質問主意書

第212回国会(臨時会)

答弁書

内閣参質二一二第一四二号
  令和五年十二月二十六日
内閣総理大臣 岸田 文雄


       参議院議長 尾辻 秀久 殿

参議院議員牧山ひろえ君提出ワークルール教育の強化に関する質問に対し、別紙答弁書を送付する。

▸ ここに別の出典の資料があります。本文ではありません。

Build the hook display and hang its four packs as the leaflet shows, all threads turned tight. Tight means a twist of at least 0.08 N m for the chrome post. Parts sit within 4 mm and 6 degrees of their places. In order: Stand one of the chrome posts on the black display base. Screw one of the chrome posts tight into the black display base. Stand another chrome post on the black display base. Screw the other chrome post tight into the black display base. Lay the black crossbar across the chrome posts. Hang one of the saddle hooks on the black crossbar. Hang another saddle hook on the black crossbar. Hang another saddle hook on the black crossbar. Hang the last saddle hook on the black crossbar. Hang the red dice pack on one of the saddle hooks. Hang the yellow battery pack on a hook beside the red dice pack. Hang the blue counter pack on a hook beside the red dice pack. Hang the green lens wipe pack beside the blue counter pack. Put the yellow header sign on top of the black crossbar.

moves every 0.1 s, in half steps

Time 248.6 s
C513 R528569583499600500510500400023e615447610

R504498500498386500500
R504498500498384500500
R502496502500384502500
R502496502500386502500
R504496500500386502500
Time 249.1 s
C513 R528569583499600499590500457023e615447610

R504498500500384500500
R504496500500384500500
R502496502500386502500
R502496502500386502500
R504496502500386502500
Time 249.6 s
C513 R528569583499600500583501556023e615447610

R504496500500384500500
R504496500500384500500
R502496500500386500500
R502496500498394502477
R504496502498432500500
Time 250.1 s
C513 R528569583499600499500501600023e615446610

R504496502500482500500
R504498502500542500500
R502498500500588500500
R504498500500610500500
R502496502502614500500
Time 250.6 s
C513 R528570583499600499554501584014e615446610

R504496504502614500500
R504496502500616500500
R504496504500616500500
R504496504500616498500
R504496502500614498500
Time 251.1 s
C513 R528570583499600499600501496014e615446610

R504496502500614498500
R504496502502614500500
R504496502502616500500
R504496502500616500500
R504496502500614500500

   参議院議員牧山ひろえ君提出ワークルール教育の強化に関する質問に対する答弁書

一について

 御指摘の「労働法制に関するリテラシー」の具体的に意味するところが必ずしも明らかではないが、政府としては、平成三十年十二月二十八日に閣議決定した「労働政策基本方針」において、「多様な就業形態が増加する中で、労働関係法令や各種ルールについて知ることは、労働関係の紛争や不利益な取扱いの未然の防止に役立つとともに、働き方を選択する上で重要であるため、高校生などの若年者に対して、労働関係法令や社会保障制度に関する教育を推進する」としており、こうした方針の下、厚生労働省においては、青少年の雇用の促進等に関する法律(昭和四十五年法律第九十八号)第二十六条の規定や過労死等防止対策推進法(平成二十六年法律第百号)第九条の規定等に基づき、労働関係法令の教育を推進している。具体的には、例えば、労働関係法令の内容を分かりやすくまとめ、労働基準監督署等が御指摘の「相談窓口」であることなども掲載した教材を作成し、全国の高等学校等に提供しているほか、高等学校等からの要請に応じて、都道府県労働局等の職員や、労働問題に関する有識者、過労死された方の遺族等を講師として派遣しているところである。引き続き、御指摘の「高校生や学生等若者」にとって、より分かりやすい教材の作成や効果的な周知などの取組を推進してまいりたい。

 また、文部科学省においては、学校教育法施行規則(昭和二十二年文部省令第十一号)第八十四条の規定に基づき、高等学校学習指導要領(平成三十年文部科学省告示第六十八号)を定めており、同要領においては、全ての生徒が履修する必履修科目公民科公共において、「「雇用と労働問題」については、仕事と生活の調和という観点から労働保護立法についても扱うこと」としているところである。

二について

 御指摘の「ワークルール教育」について、明確な定義はないものと承知しており、前段のお尋ねについて一概にお答えすることは困難であるが、労働関係法令の教育については、民間団体等においても、様々な取組がなされているものと承知している。また、後段のお尋ねについても、一概に評価することは困難であるが、労働関係法令等について知ることは、労働関係の紛争や不利益な取扱いの未然の防止に役立つとともに、働き方を選択する上で重要であると考えている。

三について

 政府としては、一についてで述べたように、現行法の規定等に基づいて、様々な形で、必要な労働関係法令に関する教育の推進に取り組んでいるところであり、引き続き、二についてで述べた考え方の下、これらの取組を推進してまいりたい。